Deeper than primes

[doronshadmi]

Perhaps this is one root of the problem of your sub-optimal relationship with mathematics - that all specialist areas of knowledge must, and do, clearly define the semantics of the words they use, in order to avoid misunderstanding. In the process, the ill-defined everyday semantics of those words necessarily gives way to the more rigorous definitions. If you could bring yourself to accept this, and to define the semantics of your own 'custom' vocabulary, perhaps this discussion would be less frustrating for all.

Again.

First of all there must be notions.

Definitions without notions is nothing but a notionless maneuvers with symbols.

In order to get Organic Mathematics notions, you have no choice but to read all of http://www.geocities.com/complementarytheory/OMPT.pdf .

Furthermore, you can air your view about some part of http://www.geocities.com/complementarytheory/OMPT.pdf only if you first read all of it.

Organic Mathematics is not a serial step-by-step reasoning, and any part of it can be understood iff you first read all of it.

A step by step reasoning is actually a weak emergence reasoning, where the Whole is the sum of the Parts.

Organic Mathematics is a non-standard Strong Emergence Reasoning, where the Whole is greater than the sum of the Parts.

(In Standard Strong Emergence the Whole is greater than the sum of its Parts)

The members of this forum try to force Weak Emergence reasoning on Organic Mathematics, and as an obvious result, they don't understand it.

 

[jsfisher]

I don't know exactly what I was thinking when I wrote this:

By the way, the word is qualifier, not quantifier.
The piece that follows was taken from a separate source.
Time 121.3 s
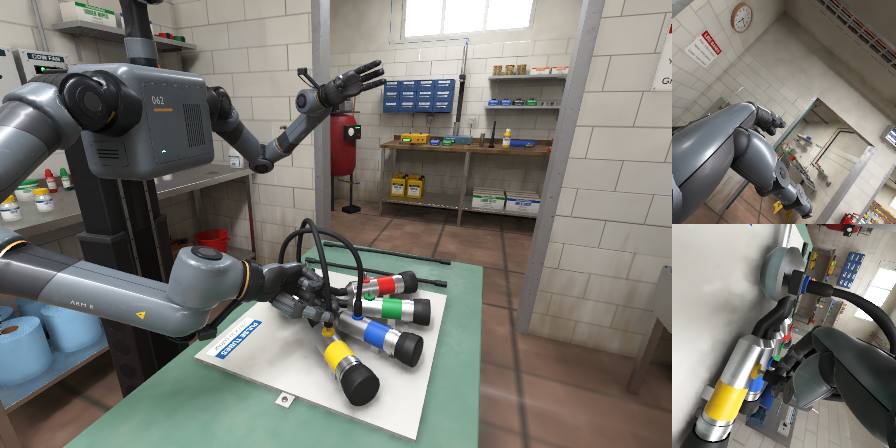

It is incorrect. Universal quantifier is the correct term.

 

[doronshadmi]

This is just sad, Doron. You don't comprehend your own words. You said:

jsfisher, please cut the BS, we both know that an interval is made of R members, and the universal quantification "for all" is used on it.

http://en.wikipedia.org/wiki/Interval_(mathematics)

In mathematics, a (real) interval is a set of real numbers with the property that any number that lies between two numbers in the set is also included in the set. For example, the set of all numbers x satisfying 0 ≤ x ≤ 1 is an interval which contains 0 and 1, as well as all numbers between them.

As a result y of [x,y)(even if y is not included) or [x,y] must have an immediate predecessor.

There is no other option.

 

[jsfisher]

jsfisher, please cut the BS, we both know that an interval is made of R members

I have never denied this. You, however, said an interval was a member of R. That statement was bogus.

...and the universal quantification "for all" is used on it.

Where? I've already provided you with set equivalent to the interval [X,Y). I don't recall seeing [SIZE=+1]∀[/SIZE] anywhere nearby.

As a result y of [x,y) or [x,y] must have an immediate predecessor.

There is no other option.

How so? Just how does the appearance of the universal quantifier mandate the existence of an immediate predecessor?

 

[doronshadmi]

http://en.wikipedia.org/wiki/Interval_(mathematics)

In mathematics, a (real) interval is a set of real numbers with the property that any number that lies between two numbers in the set is also included in the set. For example, the set of all numbers x satisfying 0 ≤ x ≤ 1 is an interval which contains 0 and 1, as well as all numbers between them.

As a result y of [x,y)(even if y is not included in the interval) or [x,y] must have an immediate predecessor.

There is no other option.

 

[jsfisher]

http://en.wikipedia.org/wiki/Interval_(mathematics)

In mathematics, a (real) interval is a set of real numbers with the property that any number that lies between two numbers in the set is also included in the set. For example, the set of all numbers x satisfying 0 ≤ x ≤ 1 is an interval which contains 0 and 1, as well as all numbers between them.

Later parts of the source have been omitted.